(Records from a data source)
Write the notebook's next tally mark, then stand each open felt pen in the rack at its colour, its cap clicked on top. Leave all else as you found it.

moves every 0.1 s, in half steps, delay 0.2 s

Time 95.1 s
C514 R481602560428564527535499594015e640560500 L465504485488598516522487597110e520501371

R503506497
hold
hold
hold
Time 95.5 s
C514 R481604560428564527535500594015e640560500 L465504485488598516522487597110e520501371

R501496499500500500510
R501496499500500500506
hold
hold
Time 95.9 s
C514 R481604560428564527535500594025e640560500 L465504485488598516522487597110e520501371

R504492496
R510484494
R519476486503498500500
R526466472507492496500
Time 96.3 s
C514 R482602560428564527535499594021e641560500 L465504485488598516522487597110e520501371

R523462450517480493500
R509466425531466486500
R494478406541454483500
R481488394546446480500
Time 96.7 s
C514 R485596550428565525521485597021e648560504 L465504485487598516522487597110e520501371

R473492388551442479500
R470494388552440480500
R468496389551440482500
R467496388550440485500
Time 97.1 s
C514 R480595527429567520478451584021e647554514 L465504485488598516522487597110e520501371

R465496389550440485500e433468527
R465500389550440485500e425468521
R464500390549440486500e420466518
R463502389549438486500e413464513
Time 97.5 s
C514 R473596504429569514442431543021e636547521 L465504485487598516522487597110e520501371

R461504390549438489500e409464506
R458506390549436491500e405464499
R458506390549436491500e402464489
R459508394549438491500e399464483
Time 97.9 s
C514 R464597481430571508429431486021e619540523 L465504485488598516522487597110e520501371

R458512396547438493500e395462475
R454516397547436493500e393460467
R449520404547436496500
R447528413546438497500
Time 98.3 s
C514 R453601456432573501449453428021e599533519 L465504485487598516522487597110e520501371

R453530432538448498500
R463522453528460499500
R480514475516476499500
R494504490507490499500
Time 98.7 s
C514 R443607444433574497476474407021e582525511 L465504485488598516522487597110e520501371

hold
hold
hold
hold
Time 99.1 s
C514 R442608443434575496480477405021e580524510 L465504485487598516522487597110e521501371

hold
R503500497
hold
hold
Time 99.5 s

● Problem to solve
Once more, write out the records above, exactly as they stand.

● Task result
Write the notebook's next tally mark, then stand each open felt pen in the rack at its colour, its cap clicked on top. Leave all else as you found it.

moves every 0.1 s, in half steps, delay 0.2 s

Time 95.1 s
C514 R481602560428564527535499594015e640560500 L465504485488598516522487597110e520501371

R503506497
hold
hold
hold
Time 95.5 s
C514 R481604560428564527535500594015e640560500 L465504485488598516522487597110e520501371

R501496499500500500510
R501496499500500500506
hold
hold
Time 95.9 s
C514 R481604560428564527535500594025e640560500 L465504485488598516522487597110e520501371

R504492496
R510484494
R519476486503498500500
R526466472507492496500
Time 96.3 s
C514 R482602560428564527535499594021e641560500 L465504485488598516522487597110e520501371

R523462450517480493500
R509466425531466486500
R494478406541454483500
R481488394546446480500
Time 96.7 s
C514 R485596550428565525521485597021e648560504 L465504485487598516522487597110e520501371

R473492388551442479500
R470494388552440480500
R468496389551440482500
R467496388550440485500
Time 97.1 s
C514 R480595527429567520478451584021e647554514 L465504485488598516522487597110e520501371

R465496389550440485500e433468527
R465500389550440485500e425468521
R464500390549440486500e420466518
R463502389549438486500e413464513
Time 97.5 s
C514 R473596504429569514442431543021e636547521 L465504485487598516522487597110e520501371

R461504390549438489500e409464506
R458506390549436491500e405464499
R458506390549436491500e402464489
R459508394549438491500e399464483
Time 97.9 s
C514 R464597481430571508429431486021e619540523 L465504485488598516522487597110e520501371

R458512396547438493500e395462475
R454516397547436493500e393460467
R449520404547436496500
R447528413546438497500
Time 98.3 s
C514 R453601456432573501449453428021e599533519 L465504485487598516522487597110e520501371

R453530432538448498500
R463522453528460499500
R480514475516476499500
R494504490507490499500
Time 98.7 s
C514 R443607444433574497476474407021e582525511 L465504485488598516522487597110e520501371

hold
hold
hold
hold
Time 99.1 s
C514 R442608443434575496480477405021e580524510 L465504485487598516522487597110e521501371

hold
R503500497
hold
hold
Time 99.5 s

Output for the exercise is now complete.